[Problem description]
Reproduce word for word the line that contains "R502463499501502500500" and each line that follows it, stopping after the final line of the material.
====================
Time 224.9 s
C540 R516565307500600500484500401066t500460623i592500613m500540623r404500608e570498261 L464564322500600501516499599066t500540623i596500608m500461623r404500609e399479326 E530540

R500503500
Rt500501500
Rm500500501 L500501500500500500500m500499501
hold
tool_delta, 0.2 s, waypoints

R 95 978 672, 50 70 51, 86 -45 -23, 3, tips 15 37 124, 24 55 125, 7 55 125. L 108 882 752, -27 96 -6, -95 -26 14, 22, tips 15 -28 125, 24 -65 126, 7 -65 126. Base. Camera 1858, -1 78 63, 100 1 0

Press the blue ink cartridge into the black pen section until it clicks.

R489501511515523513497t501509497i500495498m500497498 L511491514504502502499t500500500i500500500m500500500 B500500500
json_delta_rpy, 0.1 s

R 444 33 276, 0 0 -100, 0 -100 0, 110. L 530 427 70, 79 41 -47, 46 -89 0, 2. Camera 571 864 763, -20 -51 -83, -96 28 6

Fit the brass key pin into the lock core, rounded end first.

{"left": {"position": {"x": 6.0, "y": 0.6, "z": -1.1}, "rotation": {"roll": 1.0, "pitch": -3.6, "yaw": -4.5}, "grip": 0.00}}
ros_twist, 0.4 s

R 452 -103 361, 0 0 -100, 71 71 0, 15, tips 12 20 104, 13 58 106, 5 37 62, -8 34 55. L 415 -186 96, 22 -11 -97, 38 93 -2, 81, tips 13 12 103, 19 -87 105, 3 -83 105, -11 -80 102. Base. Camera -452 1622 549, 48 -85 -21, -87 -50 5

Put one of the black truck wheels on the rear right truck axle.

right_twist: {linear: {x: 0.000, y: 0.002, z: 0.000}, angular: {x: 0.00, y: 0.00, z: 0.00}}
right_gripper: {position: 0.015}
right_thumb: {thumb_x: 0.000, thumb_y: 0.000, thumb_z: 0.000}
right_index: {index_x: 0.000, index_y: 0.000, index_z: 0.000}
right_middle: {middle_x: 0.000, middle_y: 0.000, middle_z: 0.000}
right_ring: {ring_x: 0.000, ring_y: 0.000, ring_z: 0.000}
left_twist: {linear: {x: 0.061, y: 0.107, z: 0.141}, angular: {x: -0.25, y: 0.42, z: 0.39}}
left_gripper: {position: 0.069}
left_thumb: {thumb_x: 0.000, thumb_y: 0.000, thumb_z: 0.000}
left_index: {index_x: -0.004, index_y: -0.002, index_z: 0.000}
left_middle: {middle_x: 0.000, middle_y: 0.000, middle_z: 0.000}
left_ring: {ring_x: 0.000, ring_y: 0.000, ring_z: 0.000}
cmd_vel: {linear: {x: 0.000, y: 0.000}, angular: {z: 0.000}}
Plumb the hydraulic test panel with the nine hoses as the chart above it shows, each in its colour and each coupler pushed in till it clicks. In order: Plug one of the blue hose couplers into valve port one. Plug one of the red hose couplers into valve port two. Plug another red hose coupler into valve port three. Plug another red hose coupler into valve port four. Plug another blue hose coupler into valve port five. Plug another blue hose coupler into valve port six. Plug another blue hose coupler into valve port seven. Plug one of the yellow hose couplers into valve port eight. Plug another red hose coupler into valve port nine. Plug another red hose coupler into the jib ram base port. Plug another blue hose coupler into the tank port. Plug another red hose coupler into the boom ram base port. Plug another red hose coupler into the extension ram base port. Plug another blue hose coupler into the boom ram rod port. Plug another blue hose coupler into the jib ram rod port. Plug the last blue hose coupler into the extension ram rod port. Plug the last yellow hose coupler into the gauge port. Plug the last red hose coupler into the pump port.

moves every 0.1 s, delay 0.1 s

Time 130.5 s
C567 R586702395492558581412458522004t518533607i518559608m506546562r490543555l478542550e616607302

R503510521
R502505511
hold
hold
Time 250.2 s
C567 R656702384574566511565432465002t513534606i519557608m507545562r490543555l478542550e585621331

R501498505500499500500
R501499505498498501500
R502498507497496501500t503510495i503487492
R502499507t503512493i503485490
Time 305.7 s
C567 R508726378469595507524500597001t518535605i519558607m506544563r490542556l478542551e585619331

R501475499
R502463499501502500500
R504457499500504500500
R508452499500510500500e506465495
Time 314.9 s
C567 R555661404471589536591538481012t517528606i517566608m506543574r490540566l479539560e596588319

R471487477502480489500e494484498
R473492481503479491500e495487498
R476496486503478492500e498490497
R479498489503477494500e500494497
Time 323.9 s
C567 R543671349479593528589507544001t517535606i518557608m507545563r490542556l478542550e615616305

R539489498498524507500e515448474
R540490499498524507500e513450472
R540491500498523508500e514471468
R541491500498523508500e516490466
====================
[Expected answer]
R502463499501502500500
R504457499500504500500
R508452499500510500500e506465495
Time 314.9 s
C567 R555661404471589536591538481012t517528606i517566608m506543574r490540566l479539560e596588319

R471487477502480489500e494484498
R473492481503479491500e495487498
R476496486503478492500e498490497
R479498489503477494500e500494497
Time 323.9 s
C567 R543671349479593528589507544001t517535606i518557608m507545563r490542556l478542550e615616305

R539489498498524507500e515448474
R540490499498524507500e513450472
R540491500498523508500e514471468
R541491500498523508500e516490466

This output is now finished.